他安靜地盯著她清靈卻冷淡的小臉,發現她深幽幽的眸子,酷似令人眩目的黑鑽,鎖著不為人知的神秘。
她十分纖細,纖細到有些飄然,她的腰肢不盈一握,手臂十分雪白,正工作中的手指十分輕巧,令人感到賞心悅目。
她是個美女,嚴格說來她是個美女中的美女。
她有一種與眾不同的氣質,超乎世間獨特的美感,像一朵吐露著淡雅芳香的潔白幽蘭,令人不自覺的想多看她一眼。
但美麗的女人他看多了,左擁右抱更是家常便飯,他幹麼盯著她看個不停?「我現在怎樣了?」莫語凡疲憊地問。
「你動完手術了,而你的腿可能要休養一些時間不能行走,而且最好留下來觀察幾天,避免傷口惡化。」蕾兒職業化地說明。
「你說什麼?」莫語凡無法接受。瞪大雙目。
蕾兒視他為狂人,根本不想多理他,收拾好血壓器、針管就要離去。
「站住。」
蕾兒回眸,平靜無波地對上了莫語凡犀利又深奧的雙眼。
「你憑什麼?」她淡然地問,秀逸的肩輕揚。
「憑本人是自費就診。」莫語凡冷絕的黑瞳中帶有慍色。
「那很了不起嘍?」蕾兒聳肩。
「你說對了。」莫語凡順水推舟回了她一句。
蕾兒抿住了豐盈的唇,不想多費唇舌和他浪費時間,逕自離去。
「慢著!」莫語凡又叫住她。
「還有什麼?」蕾兒發現這個人真是要命的自大狂。
「我要馬上出院。
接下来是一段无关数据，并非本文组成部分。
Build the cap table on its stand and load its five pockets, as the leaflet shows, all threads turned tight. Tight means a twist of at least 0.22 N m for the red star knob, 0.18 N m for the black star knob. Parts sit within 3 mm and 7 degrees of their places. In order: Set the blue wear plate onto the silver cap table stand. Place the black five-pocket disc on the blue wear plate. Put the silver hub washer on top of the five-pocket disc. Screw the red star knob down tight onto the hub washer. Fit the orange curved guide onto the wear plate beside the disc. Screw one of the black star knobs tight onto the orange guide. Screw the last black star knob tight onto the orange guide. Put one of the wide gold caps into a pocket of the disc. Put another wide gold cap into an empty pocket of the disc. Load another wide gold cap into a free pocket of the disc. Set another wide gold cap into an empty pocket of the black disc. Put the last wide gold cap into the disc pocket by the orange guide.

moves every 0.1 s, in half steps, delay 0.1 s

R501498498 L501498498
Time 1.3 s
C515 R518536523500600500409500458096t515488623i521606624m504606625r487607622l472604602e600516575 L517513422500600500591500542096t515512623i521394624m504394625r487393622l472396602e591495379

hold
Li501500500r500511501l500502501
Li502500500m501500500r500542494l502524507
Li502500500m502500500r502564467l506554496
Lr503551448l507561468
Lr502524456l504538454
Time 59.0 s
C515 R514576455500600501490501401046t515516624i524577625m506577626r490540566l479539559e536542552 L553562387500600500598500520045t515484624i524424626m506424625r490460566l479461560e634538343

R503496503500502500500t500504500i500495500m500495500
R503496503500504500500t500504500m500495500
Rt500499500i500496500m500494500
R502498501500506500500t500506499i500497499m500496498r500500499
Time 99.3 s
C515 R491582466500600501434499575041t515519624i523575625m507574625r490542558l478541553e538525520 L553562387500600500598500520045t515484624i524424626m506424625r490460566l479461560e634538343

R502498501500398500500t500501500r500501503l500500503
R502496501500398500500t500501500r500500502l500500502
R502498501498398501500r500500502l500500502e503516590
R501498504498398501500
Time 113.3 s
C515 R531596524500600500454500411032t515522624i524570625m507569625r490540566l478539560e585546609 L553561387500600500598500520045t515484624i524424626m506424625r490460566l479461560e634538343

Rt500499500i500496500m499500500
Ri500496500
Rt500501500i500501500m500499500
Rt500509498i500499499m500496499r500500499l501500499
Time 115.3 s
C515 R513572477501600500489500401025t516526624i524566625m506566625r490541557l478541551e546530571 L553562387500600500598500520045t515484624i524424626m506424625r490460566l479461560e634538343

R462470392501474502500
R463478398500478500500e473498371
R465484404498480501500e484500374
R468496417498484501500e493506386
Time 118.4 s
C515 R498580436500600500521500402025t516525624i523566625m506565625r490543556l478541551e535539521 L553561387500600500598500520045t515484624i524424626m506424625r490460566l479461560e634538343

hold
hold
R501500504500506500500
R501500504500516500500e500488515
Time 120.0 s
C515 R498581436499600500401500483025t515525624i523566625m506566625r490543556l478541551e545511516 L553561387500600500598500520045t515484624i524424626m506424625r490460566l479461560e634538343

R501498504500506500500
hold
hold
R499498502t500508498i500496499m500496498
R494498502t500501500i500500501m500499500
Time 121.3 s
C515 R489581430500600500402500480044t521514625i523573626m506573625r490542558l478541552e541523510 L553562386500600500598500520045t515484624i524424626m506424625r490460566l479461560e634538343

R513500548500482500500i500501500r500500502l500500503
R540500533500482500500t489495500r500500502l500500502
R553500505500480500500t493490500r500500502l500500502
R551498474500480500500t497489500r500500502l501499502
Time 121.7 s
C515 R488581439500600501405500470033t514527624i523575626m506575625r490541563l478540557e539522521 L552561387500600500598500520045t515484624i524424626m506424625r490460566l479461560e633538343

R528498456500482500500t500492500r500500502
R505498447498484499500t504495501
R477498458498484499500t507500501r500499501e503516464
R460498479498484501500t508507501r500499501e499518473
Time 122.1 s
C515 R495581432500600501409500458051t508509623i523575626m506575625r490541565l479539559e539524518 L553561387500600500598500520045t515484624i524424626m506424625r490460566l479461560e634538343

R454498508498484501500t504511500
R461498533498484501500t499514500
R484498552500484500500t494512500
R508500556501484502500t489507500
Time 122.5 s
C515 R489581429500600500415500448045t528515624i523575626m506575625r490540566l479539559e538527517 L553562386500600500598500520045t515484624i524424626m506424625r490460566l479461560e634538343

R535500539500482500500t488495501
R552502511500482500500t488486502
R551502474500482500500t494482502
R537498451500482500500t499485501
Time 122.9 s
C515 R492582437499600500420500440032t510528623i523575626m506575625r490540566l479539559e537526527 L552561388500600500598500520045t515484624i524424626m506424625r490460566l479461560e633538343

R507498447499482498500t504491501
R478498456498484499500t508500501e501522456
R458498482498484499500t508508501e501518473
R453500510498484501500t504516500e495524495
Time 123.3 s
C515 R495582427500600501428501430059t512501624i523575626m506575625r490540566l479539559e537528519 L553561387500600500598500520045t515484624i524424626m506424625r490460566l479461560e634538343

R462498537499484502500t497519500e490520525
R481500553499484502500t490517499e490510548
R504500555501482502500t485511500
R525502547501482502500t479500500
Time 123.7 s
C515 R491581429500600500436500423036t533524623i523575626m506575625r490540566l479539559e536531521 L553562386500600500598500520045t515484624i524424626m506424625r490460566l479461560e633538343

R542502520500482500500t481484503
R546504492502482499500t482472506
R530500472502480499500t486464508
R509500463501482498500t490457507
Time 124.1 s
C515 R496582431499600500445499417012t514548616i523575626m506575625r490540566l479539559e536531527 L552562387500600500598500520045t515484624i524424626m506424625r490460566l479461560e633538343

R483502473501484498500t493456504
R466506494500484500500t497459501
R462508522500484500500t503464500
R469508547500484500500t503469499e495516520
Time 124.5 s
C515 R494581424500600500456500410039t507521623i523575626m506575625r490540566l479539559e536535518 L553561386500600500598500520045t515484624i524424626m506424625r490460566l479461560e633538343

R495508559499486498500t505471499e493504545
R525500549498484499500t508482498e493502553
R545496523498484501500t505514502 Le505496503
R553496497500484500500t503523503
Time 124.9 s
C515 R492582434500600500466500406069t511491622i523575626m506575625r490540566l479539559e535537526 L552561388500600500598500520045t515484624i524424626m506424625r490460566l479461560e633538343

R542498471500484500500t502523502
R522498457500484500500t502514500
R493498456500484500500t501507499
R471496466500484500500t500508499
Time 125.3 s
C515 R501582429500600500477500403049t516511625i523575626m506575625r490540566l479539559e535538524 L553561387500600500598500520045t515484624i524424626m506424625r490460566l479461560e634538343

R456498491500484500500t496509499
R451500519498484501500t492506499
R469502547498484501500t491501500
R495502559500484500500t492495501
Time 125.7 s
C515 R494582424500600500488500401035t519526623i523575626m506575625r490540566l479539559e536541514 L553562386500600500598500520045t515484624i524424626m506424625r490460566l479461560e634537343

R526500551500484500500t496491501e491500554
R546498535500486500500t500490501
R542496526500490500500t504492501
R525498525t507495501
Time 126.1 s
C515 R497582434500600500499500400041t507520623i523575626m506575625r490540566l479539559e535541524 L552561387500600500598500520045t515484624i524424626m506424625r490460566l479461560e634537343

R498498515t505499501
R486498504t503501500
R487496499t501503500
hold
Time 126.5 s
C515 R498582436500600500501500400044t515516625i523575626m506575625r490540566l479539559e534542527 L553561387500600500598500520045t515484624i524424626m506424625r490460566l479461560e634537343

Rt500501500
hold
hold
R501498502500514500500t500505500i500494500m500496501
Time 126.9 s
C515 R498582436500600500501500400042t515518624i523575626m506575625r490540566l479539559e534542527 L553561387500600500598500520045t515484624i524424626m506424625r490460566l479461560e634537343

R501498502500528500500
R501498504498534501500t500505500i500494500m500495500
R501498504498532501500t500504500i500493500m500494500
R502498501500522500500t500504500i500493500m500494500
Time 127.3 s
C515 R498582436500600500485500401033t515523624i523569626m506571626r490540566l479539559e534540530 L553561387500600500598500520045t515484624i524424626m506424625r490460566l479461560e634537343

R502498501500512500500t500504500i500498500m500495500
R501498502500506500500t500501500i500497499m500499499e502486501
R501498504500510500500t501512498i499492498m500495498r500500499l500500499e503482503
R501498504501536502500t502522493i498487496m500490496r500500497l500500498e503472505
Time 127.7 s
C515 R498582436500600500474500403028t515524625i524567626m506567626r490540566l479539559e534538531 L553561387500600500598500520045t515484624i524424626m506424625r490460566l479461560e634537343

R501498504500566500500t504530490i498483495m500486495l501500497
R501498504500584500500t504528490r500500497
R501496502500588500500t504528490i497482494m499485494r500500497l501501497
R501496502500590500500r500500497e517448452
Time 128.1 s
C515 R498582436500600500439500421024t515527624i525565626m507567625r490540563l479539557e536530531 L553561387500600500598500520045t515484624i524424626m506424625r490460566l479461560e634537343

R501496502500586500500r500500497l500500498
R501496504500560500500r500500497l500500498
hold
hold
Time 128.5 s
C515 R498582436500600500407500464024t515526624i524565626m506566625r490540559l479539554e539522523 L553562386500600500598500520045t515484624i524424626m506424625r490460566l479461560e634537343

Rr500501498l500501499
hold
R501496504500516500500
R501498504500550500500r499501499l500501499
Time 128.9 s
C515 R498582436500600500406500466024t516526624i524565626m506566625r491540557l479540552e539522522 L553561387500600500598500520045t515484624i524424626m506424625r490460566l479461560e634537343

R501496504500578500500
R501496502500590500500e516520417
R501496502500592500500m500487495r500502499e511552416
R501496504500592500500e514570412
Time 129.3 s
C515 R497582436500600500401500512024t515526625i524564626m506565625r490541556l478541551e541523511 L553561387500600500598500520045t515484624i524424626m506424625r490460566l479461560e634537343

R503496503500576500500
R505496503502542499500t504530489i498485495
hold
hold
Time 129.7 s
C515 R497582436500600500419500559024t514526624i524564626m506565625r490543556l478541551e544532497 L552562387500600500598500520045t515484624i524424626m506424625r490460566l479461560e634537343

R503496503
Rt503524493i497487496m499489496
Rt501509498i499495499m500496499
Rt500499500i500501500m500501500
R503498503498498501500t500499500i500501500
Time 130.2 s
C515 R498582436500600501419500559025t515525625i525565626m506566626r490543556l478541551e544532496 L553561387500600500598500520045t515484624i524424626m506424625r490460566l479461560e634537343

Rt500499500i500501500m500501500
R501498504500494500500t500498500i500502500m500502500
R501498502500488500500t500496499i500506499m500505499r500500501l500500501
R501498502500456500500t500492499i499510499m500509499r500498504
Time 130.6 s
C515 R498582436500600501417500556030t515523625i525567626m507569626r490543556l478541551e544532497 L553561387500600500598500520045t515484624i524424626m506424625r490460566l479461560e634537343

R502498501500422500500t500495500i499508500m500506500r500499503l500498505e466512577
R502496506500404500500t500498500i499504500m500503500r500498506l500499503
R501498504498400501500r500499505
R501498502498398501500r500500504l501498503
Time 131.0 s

」
「那是你的自由。你自費的,不是嗎?」蕾兒毫不在意地說著……莫語凡瞇起雙眼,這小護士說起話來一副無關痛癢的樣子,令他恨得牙癢癢的。
就在這窄小的病房裡充滿僵化對峙的氣氛時,房門被推開了,昨晚那個「嫂子」和那兩個男人,提了許多食物補藥及水果入內。